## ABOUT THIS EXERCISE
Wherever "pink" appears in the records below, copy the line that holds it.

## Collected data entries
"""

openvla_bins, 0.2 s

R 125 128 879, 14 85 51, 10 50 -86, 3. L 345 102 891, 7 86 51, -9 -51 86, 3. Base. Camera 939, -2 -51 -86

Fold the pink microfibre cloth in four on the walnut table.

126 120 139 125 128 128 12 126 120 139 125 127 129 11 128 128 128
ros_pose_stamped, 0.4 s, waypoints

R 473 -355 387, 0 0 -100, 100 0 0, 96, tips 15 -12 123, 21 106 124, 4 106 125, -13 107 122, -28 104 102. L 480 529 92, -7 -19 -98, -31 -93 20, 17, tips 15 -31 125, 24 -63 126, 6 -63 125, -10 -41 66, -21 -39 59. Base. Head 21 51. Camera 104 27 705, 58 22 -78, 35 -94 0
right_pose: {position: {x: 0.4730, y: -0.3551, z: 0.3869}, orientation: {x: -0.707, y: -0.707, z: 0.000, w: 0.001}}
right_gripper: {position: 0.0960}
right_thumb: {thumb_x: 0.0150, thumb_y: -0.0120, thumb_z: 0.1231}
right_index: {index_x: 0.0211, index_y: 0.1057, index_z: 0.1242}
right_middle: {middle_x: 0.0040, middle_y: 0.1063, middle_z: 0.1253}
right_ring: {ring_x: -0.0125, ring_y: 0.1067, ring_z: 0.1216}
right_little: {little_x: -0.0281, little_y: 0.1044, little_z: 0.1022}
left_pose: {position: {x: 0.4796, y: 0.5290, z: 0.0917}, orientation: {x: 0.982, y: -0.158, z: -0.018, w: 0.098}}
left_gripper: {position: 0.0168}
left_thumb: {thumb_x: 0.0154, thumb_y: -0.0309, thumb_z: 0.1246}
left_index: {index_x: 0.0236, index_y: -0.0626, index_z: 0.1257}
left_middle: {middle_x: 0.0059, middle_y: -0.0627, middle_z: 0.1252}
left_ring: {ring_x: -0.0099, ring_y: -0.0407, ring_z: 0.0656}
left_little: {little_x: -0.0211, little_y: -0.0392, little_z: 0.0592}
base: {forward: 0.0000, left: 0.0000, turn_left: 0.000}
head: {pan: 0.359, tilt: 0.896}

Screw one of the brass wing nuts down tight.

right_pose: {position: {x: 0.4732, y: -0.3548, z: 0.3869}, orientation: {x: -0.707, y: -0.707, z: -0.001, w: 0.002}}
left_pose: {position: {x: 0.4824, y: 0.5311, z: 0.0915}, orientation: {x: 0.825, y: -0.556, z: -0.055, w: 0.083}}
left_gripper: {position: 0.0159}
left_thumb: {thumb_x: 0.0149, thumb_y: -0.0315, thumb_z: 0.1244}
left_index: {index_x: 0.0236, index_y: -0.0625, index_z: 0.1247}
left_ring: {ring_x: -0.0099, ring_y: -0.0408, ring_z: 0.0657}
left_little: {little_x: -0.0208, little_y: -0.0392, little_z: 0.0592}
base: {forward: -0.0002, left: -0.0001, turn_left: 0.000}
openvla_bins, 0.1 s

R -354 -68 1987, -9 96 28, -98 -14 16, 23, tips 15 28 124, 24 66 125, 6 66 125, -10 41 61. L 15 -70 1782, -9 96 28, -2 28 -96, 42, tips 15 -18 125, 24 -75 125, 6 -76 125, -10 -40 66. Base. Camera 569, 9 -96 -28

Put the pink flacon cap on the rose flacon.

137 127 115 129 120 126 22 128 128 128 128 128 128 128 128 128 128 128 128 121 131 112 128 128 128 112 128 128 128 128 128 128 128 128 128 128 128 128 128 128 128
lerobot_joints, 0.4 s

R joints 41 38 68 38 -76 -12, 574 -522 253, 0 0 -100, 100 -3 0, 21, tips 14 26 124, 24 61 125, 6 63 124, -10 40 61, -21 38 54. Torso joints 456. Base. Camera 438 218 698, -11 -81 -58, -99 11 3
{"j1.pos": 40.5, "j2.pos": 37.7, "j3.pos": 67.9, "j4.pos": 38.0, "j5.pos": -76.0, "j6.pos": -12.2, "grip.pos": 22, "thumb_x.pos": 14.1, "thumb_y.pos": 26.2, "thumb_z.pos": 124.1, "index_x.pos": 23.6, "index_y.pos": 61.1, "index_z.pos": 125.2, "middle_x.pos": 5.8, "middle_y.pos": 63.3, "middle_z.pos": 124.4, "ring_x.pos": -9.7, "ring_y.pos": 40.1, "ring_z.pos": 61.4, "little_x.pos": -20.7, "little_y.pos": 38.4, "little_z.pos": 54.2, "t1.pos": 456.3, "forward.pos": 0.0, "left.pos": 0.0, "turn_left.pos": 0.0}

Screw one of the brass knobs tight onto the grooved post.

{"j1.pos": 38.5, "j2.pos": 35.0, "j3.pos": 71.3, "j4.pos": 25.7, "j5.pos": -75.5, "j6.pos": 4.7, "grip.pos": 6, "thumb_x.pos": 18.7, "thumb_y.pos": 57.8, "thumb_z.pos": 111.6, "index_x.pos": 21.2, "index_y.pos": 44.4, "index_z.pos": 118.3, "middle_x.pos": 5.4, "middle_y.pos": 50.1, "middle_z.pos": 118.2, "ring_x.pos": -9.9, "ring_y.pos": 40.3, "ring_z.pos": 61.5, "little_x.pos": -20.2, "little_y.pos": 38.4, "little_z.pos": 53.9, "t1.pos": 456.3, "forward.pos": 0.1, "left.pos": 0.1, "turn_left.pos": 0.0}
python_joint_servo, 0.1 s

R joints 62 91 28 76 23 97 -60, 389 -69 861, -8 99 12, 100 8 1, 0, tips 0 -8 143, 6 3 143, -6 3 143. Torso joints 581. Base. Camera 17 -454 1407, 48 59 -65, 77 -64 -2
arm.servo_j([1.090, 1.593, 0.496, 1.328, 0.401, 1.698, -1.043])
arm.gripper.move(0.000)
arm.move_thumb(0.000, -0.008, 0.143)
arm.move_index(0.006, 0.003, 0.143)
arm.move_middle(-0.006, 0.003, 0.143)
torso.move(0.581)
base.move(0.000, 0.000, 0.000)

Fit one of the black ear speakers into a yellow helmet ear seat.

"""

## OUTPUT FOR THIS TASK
Fold the pink microfibre cloth in four on the walnut table.
Put the pink flacon cap on the rose flacon.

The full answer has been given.